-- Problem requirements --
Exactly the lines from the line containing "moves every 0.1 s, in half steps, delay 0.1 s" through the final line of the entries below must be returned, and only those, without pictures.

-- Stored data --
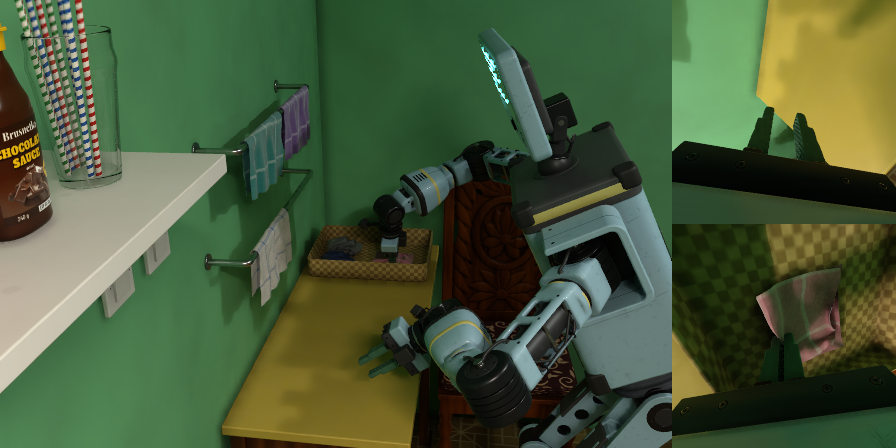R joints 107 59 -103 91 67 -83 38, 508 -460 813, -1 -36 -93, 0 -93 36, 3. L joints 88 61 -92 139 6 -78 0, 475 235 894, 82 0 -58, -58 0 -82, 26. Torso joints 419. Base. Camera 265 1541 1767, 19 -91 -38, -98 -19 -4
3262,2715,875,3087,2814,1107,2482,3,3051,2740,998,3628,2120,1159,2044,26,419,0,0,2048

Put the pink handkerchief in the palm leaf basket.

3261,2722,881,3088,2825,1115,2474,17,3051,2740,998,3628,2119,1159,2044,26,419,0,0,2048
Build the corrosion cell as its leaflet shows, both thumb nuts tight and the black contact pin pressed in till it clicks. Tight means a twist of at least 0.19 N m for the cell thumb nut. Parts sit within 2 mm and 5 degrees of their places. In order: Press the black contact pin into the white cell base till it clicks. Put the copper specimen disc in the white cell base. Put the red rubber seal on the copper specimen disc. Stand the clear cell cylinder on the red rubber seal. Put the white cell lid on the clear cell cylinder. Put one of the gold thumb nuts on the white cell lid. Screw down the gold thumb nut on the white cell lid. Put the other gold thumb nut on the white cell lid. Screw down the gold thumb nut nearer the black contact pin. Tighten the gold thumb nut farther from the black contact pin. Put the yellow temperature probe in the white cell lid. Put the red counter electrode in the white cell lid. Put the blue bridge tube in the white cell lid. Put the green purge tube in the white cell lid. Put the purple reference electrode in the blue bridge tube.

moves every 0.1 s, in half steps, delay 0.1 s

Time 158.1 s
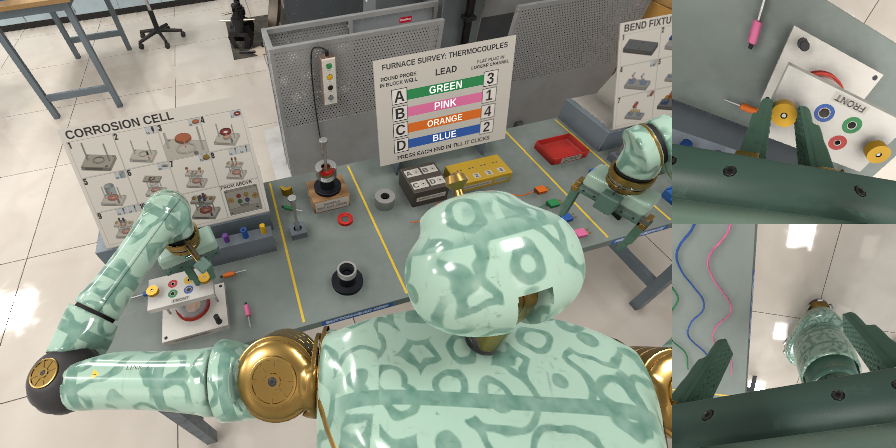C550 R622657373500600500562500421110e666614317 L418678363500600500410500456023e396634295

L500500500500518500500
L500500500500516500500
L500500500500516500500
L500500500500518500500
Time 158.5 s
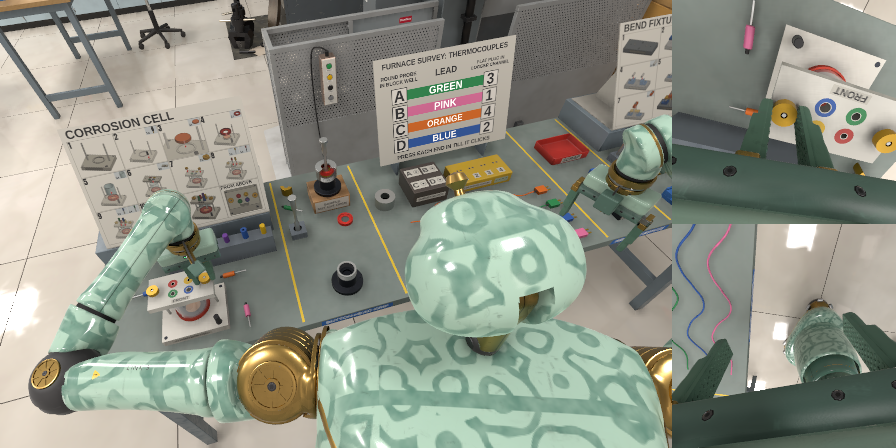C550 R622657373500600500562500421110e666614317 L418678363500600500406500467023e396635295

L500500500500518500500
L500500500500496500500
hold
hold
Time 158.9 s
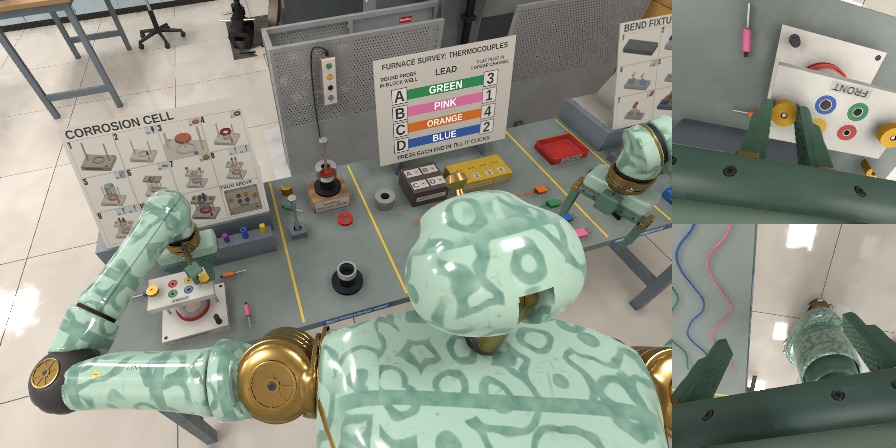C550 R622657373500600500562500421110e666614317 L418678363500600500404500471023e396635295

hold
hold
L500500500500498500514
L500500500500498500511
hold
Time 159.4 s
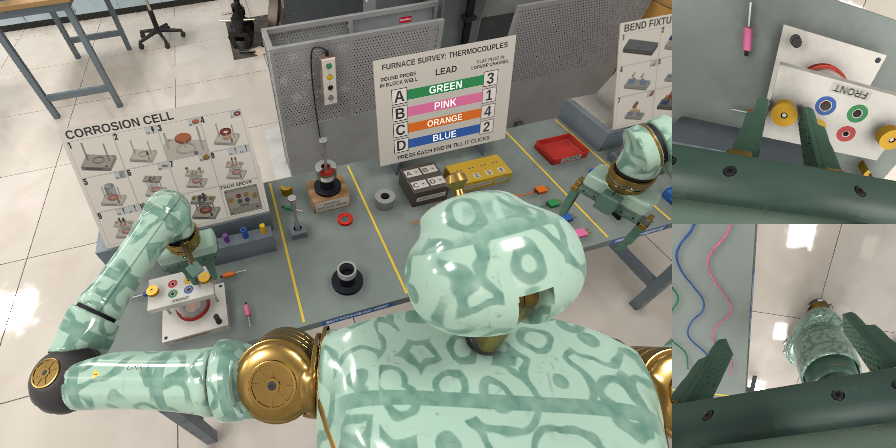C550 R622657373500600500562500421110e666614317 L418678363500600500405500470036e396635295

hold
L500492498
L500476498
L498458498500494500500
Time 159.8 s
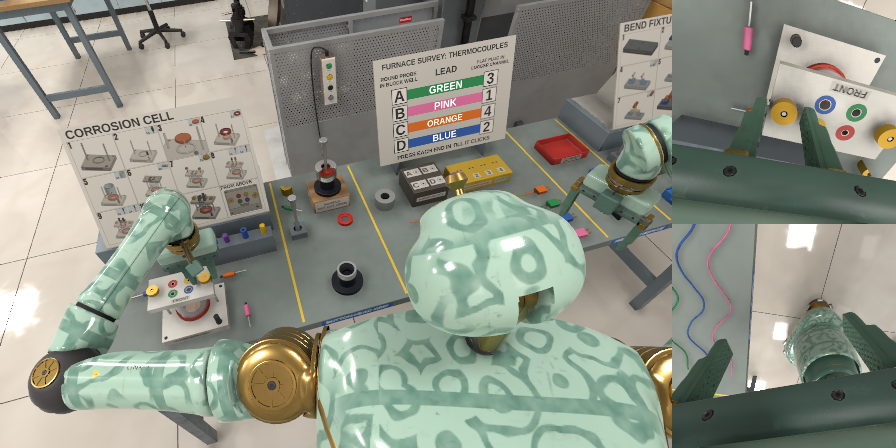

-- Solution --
moves every 0.1 s, in half steps, delay 0.1 s

Time 158.1 s
C550 R622657373500600500562500421110e666614317 L418678363500600500410500456023e396634295

L500500500500518500500
L500500500500516500500
L500500500500516500500
L500500500500518500500
Time 158.5 s
C550 R622657373500600500562500421110e666614317 L418678363500600500406500467023e396635295

L500500500500518500500
L500500500500496500500
hold
hold
Time 158.9 s
C550 R622657373500600500562500421110e666614317 L418678363500600500404500471023e396635295

hold
hold
L500500500500498500514
L500500500500498500511
hold
Time 159.4 s
C550 R622657373500600500562500421110e666614317 L418678363500600500405500470036e396635295

hold
L500492498
L500476498
L498458498500494500500
Time 159.8 s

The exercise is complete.